As doses disponíveis até aqui
não são suficientes para imunizar sequer os profissionais de saúde em atuação
no país. No caso da microrregião de Januária, há muitas queixas de prefeitos -
desde que o site se comprometa a não identificar seus nomes - com o tratamento
privilegiado dado à reserva Xakriabá.
Sobre a condição de anonimato,
um prefeito da microrregião disse que está quebrando a cabeça para dividir as
poucas doses que recebeu entre aqueles grupos que a Secretaria Estadual de
Saúde definiu como prioritários. Há casos de municípios que receberam vacina
suficiente para imunizar apenas 13 pessoas.
NÃO DÁ PARA O COMEÇO
Procurada, a Gerência Regional de Saúde não respondeu ao pedido de informação sobre que critérios utilizou para repartir as 14 mil doses da Coronavac recebidas com pompa e circunstância pelo prefeito de Januária, Maurício Almeida (PP), na manhã da terça-feira no aeroporto de Januária.
O prefeito Almeida amanheceu
no aeroporto para ajudar a descer as caixas térmicas do avião militar que levou
a vacina até o município - e, claro, pousar para as fotos que varreram as redes
sociais ao longo do dia.
Apesar de contar com 17,5% da população total da jurisdição da GRS Januária, o prefeito Maurício recebeu apenas 260 doses da vacina Coronavac - com esse volume ele não consegue imunizar sequer o pessoal da saúde local.

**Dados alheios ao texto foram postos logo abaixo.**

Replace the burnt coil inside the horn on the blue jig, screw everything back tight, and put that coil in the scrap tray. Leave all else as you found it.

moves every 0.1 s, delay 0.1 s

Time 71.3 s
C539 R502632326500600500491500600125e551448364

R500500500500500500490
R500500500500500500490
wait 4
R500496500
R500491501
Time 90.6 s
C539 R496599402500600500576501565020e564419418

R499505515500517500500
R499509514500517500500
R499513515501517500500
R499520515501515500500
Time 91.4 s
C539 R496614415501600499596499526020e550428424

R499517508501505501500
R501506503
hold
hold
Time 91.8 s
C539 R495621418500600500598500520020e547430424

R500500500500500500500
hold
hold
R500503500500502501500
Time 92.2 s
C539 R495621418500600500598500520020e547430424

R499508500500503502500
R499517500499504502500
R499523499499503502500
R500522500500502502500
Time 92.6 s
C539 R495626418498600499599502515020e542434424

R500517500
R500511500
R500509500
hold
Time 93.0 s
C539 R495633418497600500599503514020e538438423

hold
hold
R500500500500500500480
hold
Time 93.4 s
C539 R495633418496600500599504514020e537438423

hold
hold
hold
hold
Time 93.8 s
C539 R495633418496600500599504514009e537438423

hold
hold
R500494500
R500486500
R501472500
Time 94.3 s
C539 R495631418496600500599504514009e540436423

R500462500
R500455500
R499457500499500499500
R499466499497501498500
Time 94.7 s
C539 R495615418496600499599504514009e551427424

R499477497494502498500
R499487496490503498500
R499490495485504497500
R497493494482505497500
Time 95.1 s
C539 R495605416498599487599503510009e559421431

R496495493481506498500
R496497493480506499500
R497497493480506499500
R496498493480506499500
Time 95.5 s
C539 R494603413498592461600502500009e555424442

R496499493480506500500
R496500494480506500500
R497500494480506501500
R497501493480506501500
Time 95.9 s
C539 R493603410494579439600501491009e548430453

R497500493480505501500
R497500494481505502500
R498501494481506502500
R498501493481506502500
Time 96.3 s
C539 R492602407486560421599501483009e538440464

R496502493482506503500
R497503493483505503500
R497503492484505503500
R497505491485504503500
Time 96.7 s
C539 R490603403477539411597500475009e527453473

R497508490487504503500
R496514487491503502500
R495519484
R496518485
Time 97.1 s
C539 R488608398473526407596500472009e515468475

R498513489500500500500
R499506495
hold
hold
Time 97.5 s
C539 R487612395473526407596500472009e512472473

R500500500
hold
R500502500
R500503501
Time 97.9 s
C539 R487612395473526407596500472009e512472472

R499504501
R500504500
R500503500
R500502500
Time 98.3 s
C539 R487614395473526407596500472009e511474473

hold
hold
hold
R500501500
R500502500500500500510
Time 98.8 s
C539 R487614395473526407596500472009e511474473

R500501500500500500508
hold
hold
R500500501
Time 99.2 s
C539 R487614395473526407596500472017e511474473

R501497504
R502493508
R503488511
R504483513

Segundo uma fonte, caso a GRS
tivesse seguido o critério do tamanho da população de cada município após
analisar os grupos prioritários de idosos institucionalizados, profissionais de
saúde na linha de frente do enfrentamento à covid, além do pessoal da atenção
básica à saúde, mais os casos de atendimento preferencial a indígenas e
quilombolas, os números seriam outros.